The same thing that happens if the SSH daemon dies, I guess?

FWIW, I’ve been using Wireguard for a while (probably ~2 years?) as an always-on VPN for multiple mobile devices, and also as a reverse tunnel to pinhole service access inside a LAN. The Wireguard config and daemon has been rock solid. The only time it’s failed is when I messed up the AllowedIPs, but that failure occurs at configuration time. It has never crashed, or stopped routing traffic correctly, or otherwise failed in a way that interrupted traffic flows.

That's a good point.

I guess I'll give it a try for some time.

I have 5 locations running effectively independent VPNs, each hub connected to each other for redundancy if a VPN falls over.

i.e. Each hub has 1 VPN in, or is connecting 4 ways out.

If the port forwarding or something fails inbound, then I can connect via another VPN and try and debug/diagnose what is wrong.
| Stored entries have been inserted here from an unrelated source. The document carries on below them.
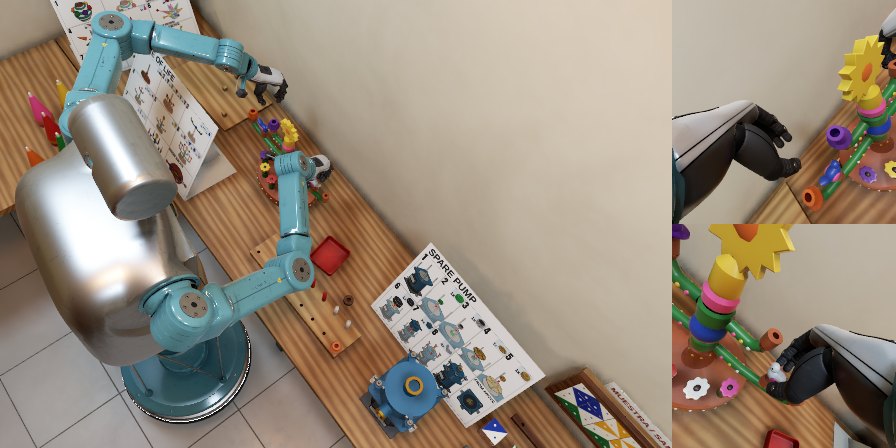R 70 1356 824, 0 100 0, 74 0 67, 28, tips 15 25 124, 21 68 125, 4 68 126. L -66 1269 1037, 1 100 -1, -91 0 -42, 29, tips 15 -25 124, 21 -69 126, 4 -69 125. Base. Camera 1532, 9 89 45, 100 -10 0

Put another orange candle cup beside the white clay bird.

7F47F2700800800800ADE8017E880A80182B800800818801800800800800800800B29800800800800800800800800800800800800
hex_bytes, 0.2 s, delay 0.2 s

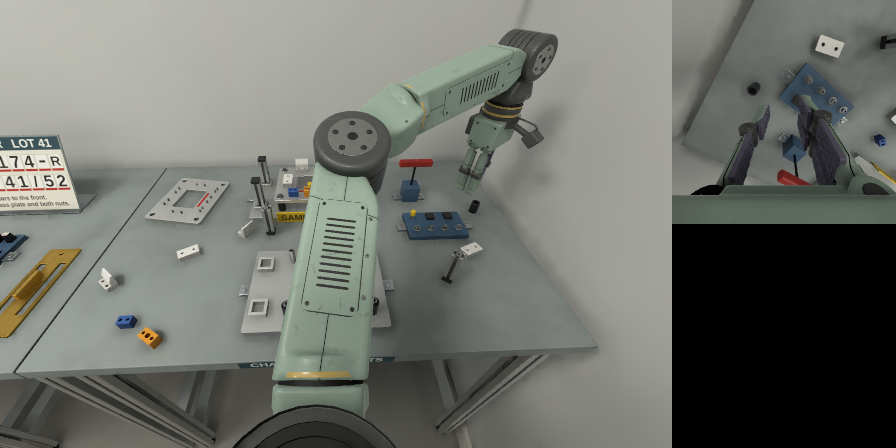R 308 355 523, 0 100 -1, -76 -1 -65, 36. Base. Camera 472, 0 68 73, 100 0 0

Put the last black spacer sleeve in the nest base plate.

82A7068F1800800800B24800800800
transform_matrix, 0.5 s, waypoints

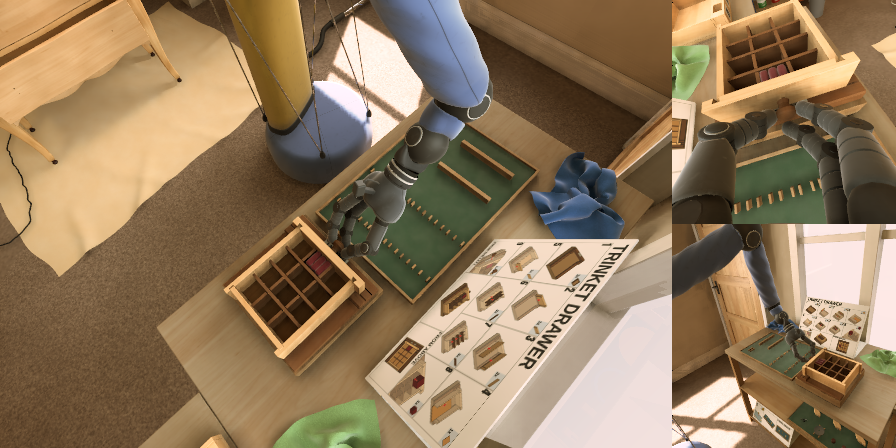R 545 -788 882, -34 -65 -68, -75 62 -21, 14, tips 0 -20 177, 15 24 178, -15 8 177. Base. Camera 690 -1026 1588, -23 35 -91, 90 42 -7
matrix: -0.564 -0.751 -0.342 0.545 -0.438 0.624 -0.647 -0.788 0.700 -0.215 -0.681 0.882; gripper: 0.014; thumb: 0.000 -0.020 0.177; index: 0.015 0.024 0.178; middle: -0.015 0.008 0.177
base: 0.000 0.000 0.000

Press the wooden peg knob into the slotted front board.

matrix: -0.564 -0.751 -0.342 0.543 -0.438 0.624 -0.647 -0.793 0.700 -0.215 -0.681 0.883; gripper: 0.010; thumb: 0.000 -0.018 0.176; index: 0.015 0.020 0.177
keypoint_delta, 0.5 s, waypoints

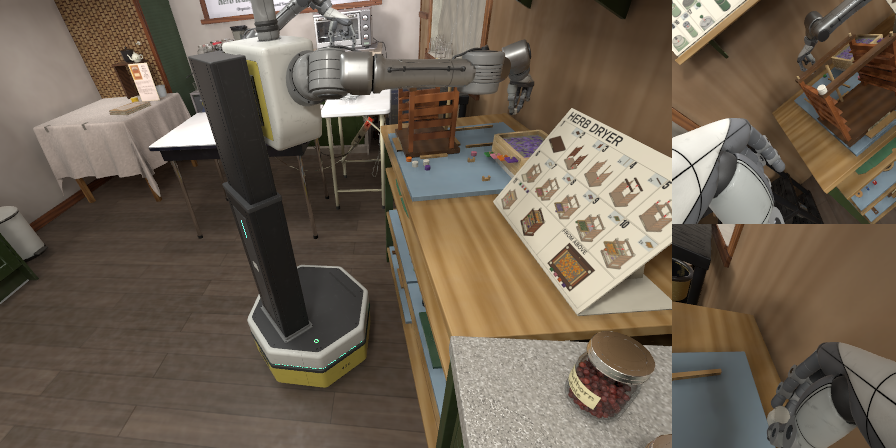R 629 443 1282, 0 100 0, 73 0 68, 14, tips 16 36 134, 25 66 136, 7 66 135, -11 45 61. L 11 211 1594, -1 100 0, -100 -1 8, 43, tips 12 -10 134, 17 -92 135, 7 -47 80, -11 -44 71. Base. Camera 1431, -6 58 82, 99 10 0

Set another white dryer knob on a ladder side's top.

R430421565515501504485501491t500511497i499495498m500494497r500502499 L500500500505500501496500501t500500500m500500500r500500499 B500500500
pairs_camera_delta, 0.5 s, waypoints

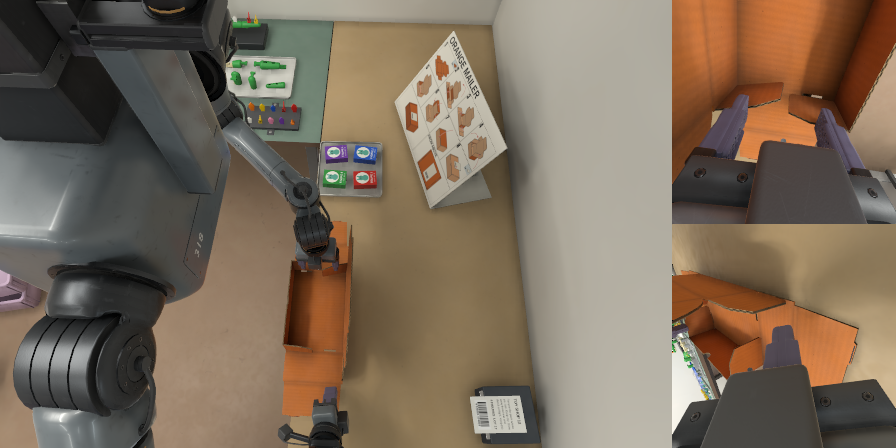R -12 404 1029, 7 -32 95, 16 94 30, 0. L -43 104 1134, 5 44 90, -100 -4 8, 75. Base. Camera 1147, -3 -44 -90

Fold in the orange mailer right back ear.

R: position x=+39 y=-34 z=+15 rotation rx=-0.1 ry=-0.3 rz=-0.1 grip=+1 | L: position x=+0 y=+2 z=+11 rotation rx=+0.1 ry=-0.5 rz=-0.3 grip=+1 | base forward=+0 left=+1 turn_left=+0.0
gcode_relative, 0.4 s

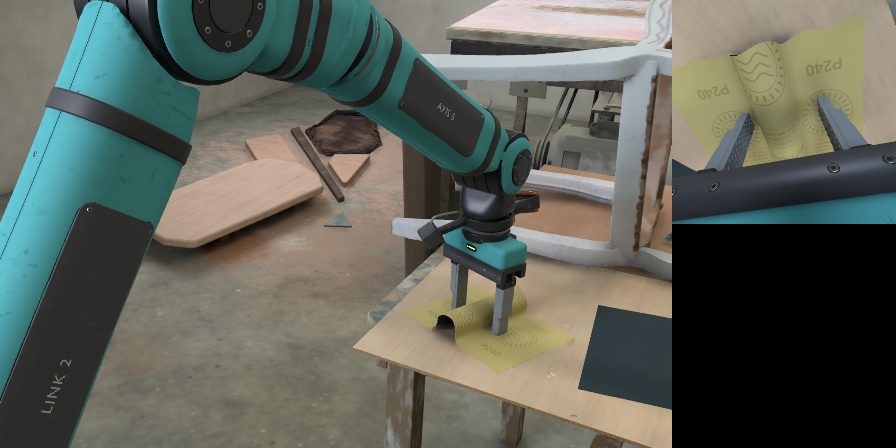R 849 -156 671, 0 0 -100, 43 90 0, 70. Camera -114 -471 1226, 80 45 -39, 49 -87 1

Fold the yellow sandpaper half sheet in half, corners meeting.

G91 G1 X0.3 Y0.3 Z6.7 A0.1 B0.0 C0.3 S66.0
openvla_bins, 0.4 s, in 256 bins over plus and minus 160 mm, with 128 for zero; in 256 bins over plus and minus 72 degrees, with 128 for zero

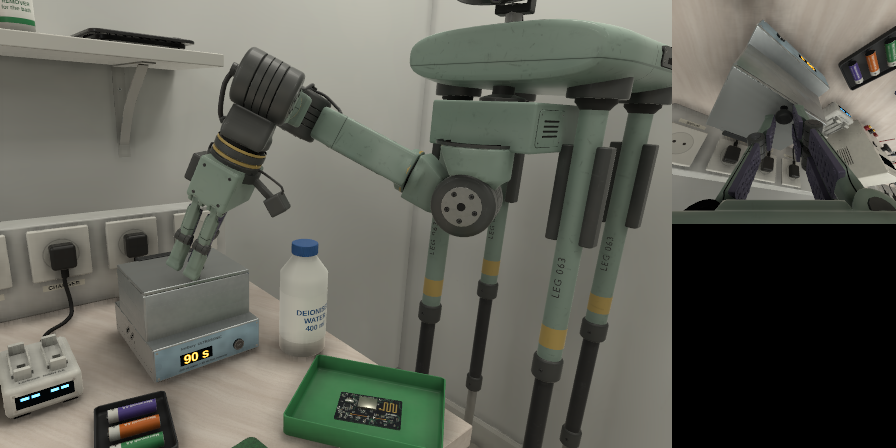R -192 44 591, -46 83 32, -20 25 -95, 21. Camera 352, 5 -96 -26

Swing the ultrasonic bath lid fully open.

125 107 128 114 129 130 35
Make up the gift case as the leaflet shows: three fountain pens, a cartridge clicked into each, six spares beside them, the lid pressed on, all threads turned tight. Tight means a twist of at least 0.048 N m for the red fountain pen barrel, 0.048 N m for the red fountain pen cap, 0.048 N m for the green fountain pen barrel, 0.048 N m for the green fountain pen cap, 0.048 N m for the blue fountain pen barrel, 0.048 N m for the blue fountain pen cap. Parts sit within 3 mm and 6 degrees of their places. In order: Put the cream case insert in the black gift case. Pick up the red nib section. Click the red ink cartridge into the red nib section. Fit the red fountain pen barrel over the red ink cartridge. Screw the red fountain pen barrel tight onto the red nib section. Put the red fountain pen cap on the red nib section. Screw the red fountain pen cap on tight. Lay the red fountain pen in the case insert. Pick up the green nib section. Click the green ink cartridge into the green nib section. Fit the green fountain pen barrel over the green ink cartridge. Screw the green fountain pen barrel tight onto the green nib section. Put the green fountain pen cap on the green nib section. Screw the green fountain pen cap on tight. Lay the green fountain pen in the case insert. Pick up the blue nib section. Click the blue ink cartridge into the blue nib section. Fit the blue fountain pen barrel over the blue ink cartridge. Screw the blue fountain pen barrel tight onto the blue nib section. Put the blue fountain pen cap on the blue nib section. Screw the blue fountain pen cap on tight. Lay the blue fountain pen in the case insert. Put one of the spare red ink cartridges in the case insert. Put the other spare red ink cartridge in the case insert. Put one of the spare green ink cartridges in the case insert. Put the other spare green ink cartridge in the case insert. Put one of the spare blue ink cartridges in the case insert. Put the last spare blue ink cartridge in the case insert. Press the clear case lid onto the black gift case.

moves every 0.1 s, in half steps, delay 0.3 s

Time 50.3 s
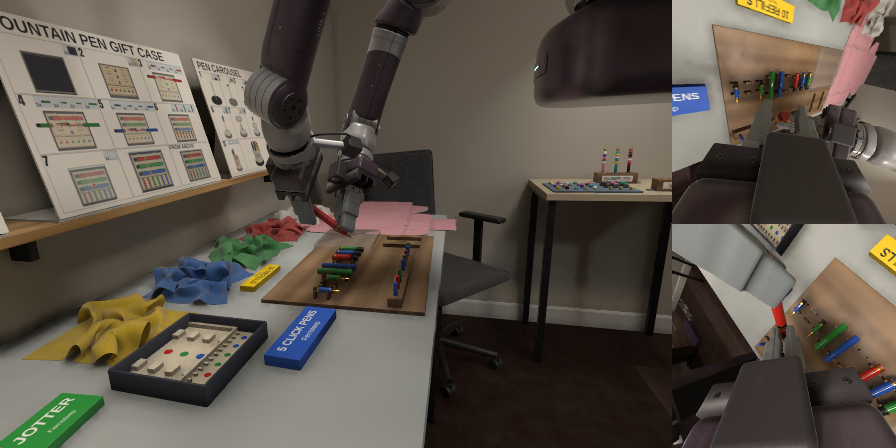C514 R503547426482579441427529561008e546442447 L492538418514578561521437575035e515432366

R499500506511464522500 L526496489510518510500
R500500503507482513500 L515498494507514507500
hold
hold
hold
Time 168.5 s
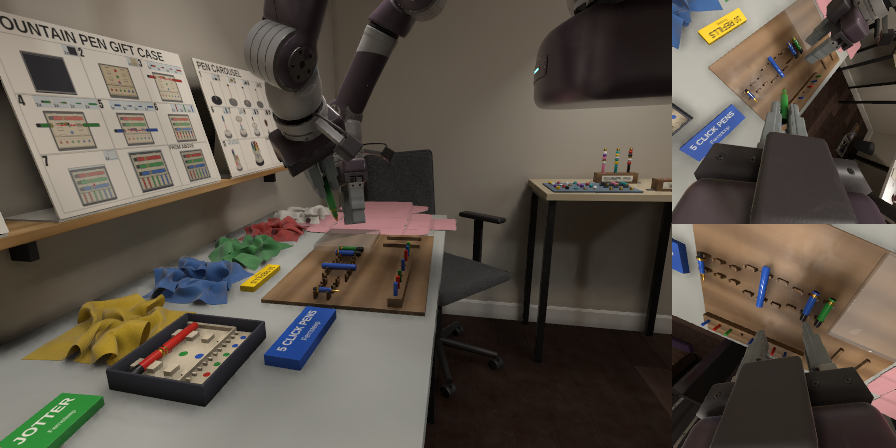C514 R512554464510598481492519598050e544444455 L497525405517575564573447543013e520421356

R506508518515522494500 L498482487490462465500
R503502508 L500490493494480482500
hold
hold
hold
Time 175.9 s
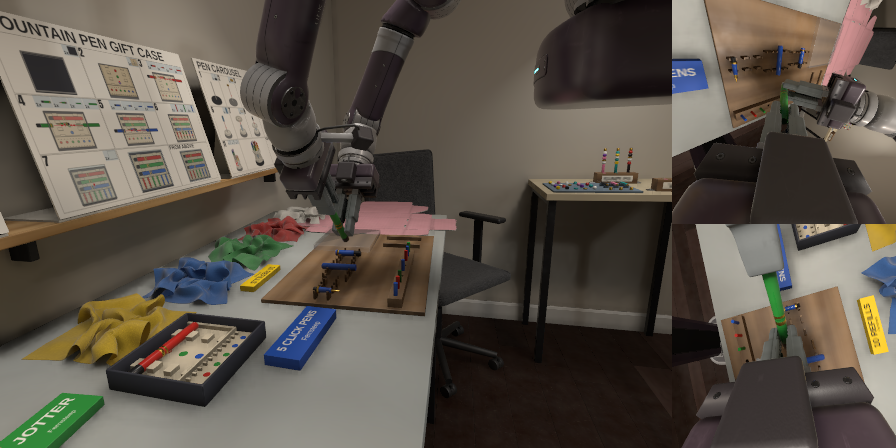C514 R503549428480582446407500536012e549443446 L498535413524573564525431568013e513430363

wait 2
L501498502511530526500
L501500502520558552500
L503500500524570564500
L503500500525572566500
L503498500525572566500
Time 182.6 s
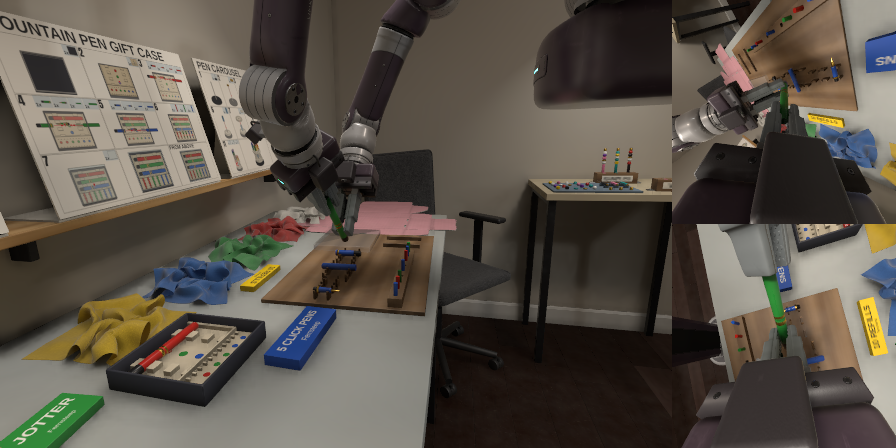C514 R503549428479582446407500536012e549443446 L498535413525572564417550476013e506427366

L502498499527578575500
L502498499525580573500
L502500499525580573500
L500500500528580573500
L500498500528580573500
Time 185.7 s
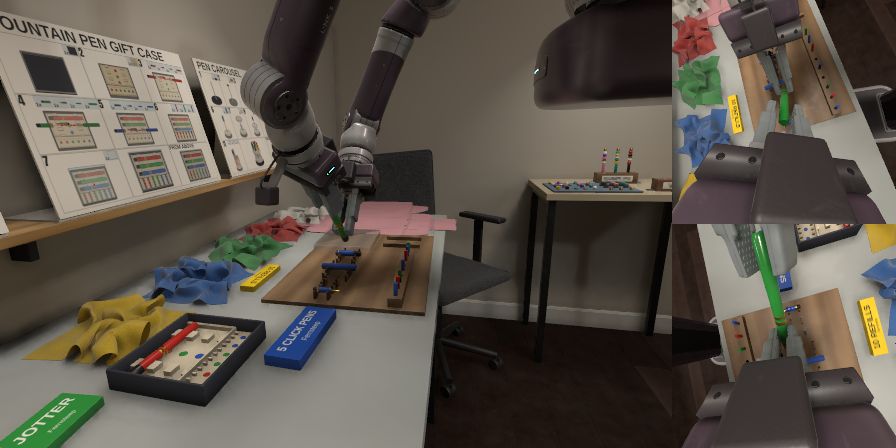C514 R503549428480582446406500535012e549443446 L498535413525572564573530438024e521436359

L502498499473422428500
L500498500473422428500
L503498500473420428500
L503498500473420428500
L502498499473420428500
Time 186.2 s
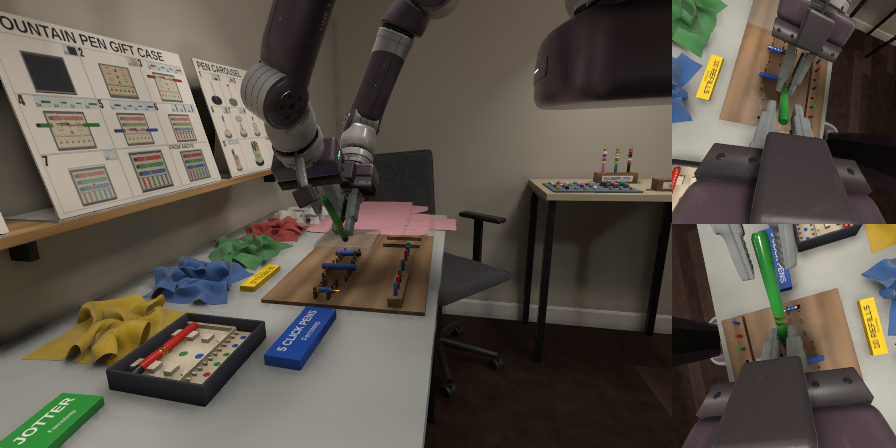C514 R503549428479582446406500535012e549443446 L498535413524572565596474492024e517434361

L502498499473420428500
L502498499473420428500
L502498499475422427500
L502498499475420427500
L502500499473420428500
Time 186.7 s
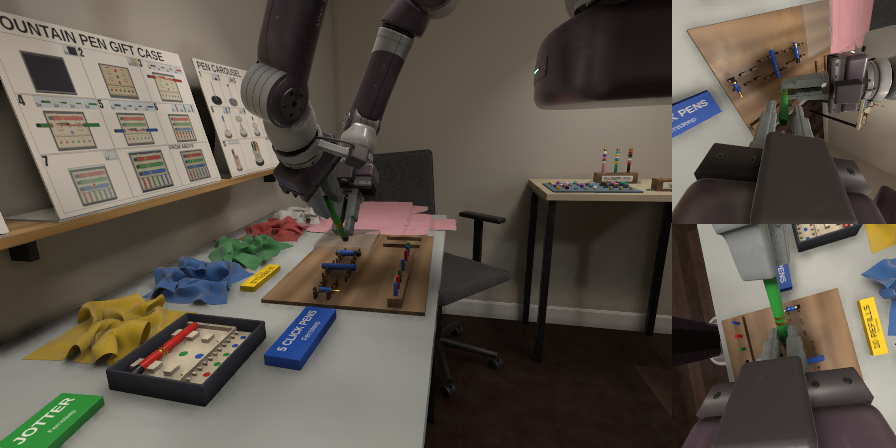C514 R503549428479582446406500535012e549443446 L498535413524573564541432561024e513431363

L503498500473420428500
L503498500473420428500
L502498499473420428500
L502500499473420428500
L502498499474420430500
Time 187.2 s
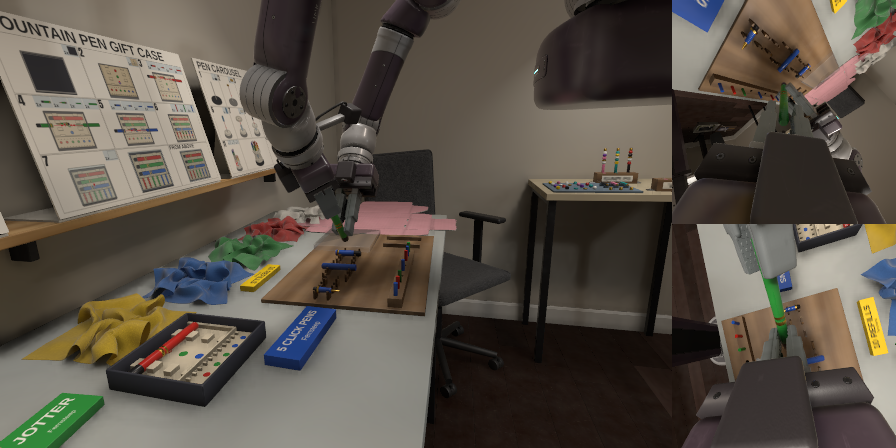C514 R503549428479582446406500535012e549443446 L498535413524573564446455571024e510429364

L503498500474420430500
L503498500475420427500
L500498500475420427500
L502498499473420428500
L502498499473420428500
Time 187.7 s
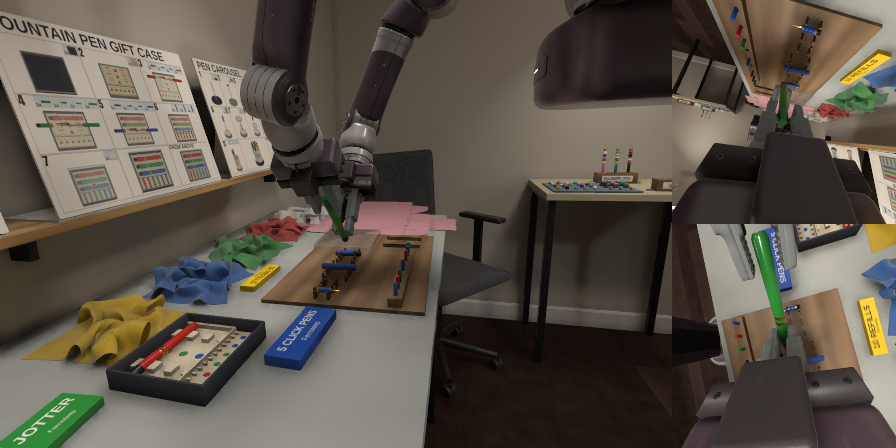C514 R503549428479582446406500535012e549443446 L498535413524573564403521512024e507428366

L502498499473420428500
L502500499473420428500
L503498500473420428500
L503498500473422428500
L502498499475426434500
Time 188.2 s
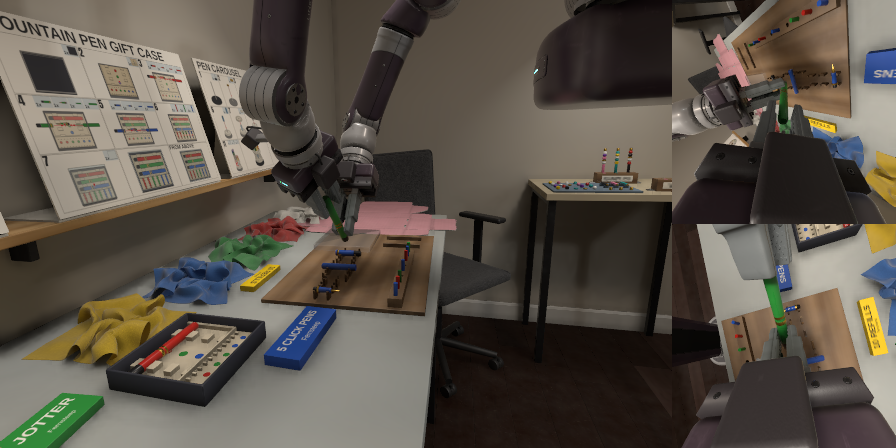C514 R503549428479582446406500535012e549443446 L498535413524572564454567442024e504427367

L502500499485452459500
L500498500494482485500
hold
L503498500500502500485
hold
If all VPNs are reporting down, then I know the pi/internet is completely down. It will either restart connectivity, but I have someone there who can plug/unplug/restore the system if necessary. The same kind of problem would occur if ssh falls over or wireguard.

>f your Wireguard tunnel dies?

wireguard tunnels are pretty robust to failure.

they can survive you changing your wifi access point and IP for example.